Get Total Species Abundances: Your first step is to get the total abundance for each species across all your sites. You do this by summing each column. This collapses your site × species matrix into a single list of numberswhich we call an “abundance vector;” here each number is the total count for one species.
Create a Frequency Table: Now, you’ll process this abundance vector. Count how many species have an abundance of 1, how many have an abundance of 2, and so on, for all abundance values present in your data. The result is a frequency table.
For example, if your abundance vector is (1, 1, 5, 2, 8, 1, 2, 5)

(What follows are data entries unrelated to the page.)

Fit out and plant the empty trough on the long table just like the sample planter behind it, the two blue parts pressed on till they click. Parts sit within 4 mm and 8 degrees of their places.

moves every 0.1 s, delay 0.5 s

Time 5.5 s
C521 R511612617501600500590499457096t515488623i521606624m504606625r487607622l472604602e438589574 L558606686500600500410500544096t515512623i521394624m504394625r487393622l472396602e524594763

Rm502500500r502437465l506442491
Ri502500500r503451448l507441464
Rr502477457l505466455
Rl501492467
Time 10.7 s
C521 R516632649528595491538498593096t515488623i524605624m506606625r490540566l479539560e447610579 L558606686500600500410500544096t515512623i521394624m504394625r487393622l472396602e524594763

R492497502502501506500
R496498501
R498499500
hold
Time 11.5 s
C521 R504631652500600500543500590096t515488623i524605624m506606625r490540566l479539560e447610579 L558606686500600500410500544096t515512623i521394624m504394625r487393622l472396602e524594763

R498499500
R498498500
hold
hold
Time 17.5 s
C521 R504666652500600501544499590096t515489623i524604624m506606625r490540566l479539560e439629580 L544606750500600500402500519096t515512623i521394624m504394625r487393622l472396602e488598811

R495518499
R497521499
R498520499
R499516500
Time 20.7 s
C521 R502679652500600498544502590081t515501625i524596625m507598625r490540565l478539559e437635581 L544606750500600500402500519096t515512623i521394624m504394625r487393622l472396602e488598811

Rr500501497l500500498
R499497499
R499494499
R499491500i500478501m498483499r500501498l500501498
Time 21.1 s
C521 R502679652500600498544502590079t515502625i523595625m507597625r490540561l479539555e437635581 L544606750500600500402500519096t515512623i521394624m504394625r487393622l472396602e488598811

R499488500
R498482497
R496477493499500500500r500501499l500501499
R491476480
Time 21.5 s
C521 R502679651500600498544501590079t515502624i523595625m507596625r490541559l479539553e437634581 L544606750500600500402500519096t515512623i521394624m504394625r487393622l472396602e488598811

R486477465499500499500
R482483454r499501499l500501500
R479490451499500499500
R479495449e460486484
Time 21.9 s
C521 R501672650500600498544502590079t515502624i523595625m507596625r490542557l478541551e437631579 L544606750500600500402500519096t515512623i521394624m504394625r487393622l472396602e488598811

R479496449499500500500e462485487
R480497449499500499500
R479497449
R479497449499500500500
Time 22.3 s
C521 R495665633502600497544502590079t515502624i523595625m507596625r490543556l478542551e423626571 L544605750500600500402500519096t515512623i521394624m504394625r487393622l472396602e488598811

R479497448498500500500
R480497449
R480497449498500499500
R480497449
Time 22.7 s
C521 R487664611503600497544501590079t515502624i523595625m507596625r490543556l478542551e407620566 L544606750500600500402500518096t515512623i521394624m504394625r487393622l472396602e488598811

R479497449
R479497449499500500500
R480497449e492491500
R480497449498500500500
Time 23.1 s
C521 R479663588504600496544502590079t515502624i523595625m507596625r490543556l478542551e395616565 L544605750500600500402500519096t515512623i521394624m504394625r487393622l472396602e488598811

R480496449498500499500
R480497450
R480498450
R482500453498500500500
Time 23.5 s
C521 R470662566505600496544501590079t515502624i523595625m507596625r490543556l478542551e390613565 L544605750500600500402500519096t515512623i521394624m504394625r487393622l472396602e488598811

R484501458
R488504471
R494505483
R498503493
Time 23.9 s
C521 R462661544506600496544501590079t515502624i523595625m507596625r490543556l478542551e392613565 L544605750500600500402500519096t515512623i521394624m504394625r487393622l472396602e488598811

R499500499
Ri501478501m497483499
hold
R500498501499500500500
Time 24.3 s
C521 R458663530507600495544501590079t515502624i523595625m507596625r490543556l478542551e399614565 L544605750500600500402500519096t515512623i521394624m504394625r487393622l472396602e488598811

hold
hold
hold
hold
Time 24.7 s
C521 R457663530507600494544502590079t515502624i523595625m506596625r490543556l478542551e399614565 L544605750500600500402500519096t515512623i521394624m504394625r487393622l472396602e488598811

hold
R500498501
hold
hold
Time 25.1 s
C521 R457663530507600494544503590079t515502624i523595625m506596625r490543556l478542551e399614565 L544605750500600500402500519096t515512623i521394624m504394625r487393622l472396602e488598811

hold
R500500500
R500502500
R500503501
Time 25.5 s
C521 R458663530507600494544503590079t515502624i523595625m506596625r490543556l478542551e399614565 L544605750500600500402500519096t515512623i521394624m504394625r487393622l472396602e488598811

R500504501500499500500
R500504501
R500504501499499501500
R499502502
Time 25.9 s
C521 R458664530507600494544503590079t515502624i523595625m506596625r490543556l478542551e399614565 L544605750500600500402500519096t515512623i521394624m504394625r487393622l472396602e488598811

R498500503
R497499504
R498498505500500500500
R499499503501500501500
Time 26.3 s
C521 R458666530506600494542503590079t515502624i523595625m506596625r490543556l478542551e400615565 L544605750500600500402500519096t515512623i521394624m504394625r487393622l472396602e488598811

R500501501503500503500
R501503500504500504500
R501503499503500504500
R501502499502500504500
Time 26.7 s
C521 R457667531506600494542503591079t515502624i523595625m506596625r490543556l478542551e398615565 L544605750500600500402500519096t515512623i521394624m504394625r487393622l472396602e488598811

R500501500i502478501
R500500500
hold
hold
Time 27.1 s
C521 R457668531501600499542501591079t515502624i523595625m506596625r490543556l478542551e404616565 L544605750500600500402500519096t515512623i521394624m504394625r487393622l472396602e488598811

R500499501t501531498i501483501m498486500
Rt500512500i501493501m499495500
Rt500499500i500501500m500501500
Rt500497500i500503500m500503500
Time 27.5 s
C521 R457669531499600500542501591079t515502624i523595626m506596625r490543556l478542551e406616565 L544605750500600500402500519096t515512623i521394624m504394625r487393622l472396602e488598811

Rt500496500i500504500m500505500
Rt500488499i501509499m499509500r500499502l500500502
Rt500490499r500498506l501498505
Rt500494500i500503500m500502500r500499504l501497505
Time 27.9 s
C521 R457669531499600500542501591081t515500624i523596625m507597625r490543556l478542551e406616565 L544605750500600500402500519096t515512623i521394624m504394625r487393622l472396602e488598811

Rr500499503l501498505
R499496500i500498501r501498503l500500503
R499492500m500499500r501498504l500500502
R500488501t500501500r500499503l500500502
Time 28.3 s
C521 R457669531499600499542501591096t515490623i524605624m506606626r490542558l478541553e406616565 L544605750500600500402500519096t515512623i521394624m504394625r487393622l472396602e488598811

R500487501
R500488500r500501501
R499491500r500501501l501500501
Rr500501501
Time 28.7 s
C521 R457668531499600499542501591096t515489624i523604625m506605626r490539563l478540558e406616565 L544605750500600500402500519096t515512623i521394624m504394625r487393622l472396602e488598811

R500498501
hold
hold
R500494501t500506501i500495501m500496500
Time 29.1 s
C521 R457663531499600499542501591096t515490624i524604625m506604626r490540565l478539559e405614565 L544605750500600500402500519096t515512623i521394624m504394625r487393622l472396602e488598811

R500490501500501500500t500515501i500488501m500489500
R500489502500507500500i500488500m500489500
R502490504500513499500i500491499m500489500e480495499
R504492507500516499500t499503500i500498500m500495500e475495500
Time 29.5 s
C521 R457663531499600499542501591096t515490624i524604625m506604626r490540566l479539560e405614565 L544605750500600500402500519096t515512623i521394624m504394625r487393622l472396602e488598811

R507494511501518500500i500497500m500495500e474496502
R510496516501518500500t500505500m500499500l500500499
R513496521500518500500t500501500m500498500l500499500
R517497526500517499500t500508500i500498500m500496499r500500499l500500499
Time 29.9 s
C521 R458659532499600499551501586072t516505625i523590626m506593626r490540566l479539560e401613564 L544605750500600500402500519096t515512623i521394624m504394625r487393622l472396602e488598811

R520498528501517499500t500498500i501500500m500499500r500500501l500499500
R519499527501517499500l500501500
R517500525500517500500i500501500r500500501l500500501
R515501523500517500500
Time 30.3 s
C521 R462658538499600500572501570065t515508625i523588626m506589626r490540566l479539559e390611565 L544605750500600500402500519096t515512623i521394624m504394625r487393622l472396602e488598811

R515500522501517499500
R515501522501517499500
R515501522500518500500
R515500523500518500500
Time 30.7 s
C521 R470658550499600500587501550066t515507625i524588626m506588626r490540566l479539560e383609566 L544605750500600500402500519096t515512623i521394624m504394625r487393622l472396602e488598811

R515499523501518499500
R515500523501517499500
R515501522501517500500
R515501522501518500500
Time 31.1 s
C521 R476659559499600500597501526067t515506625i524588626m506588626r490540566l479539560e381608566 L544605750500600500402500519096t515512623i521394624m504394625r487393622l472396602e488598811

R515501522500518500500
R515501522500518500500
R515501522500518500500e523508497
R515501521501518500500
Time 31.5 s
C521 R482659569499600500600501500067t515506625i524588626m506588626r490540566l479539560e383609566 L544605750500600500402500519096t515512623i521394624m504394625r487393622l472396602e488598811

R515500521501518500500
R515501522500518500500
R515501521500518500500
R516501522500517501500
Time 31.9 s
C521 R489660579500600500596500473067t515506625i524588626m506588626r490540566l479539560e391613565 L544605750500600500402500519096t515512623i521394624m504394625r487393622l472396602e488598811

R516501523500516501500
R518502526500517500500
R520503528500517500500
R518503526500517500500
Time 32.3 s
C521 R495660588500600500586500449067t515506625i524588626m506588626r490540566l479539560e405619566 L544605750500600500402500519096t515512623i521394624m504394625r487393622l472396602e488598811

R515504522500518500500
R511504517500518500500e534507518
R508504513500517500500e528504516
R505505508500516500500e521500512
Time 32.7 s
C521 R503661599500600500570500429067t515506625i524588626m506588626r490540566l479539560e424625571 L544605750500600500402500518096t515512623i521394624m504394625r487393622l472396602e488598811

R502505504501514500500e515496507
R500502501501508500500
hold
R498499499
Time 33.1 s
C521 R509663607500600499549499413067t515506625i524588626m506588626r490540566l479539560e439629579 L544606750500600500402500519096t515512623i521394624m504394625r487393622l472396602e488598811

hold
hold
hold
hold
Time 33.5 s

, your frequency table would be:
- Abundance Class 1: 3 species
- Abundance Class 2: 2 species
- Abundance Class 5: 2 species
- Abundance Class 8: 1 species
Plot the SAD: This frequency table is your SAD. To visualise it as a frequency distribution (like for Fisher’s or Preston’s models), you plot the Abundance Class on the x-axis and the Number of Species (frequency) on the y-axis. You will typically see that classic hollow curve.
Plot the RAD (Whittaker Plot): To create a Rank Abundance Distribution from the same data, you take your original abundance vector
(1, 1, 5, 2, 8, 1, 2, 5)
, sort it in descending order(8, 5, 5, 2, 2, 1, 1, 1)
, and then plot it. The x-axis is the rank(1, 2, 3, 4, 5, 6, 7, 8)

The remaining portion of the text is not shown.